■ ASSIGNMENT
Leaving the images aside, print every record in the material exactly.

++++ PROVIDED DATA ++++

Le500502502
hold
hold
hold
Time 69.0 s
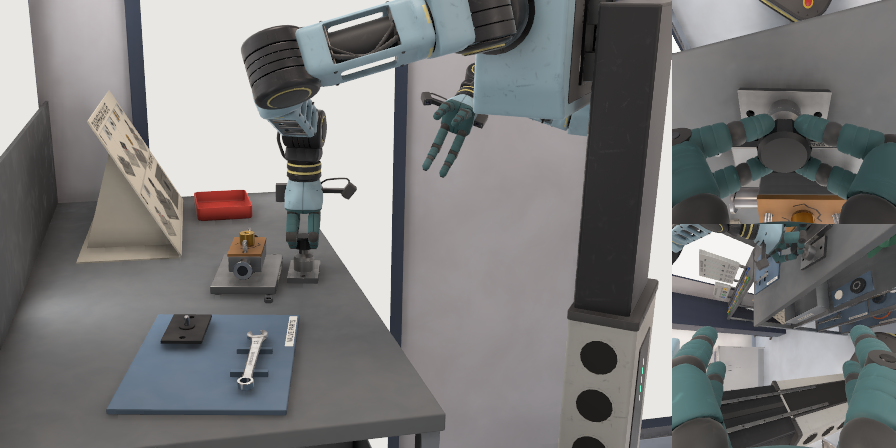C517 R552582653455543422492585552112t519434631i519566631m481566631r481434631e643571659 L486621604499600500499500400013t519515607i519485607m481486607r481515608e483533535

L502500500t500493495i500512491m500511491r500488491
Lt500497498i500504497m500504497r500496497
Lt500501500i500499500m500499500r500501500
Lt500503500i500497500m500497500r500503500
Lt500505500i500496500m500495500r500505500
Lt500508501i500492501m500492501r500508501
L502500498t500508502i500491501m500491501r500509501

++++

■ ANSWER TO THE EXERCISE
Le500502502
hold
hold
hold
Time 69.0 s
C517 R552582653455543422492585552112t519434631i519566631m481566631r481434631e643571659 L486621604499600500499500400013t519515607i519485607m481486607r481515608e483533535

L502500500t500493495i500512491m500511491r500488491
Lt500497498i500504497m500504497r500496497
Lt500501500i500499500m500499500r500501500
Lt500503500i500497500m500497500r500503500
Lt500505500i500496500m500495500r500505500
Lt500508501i500492501m500492501r500508501
L502500498t500508502i500491501m500491501r500509501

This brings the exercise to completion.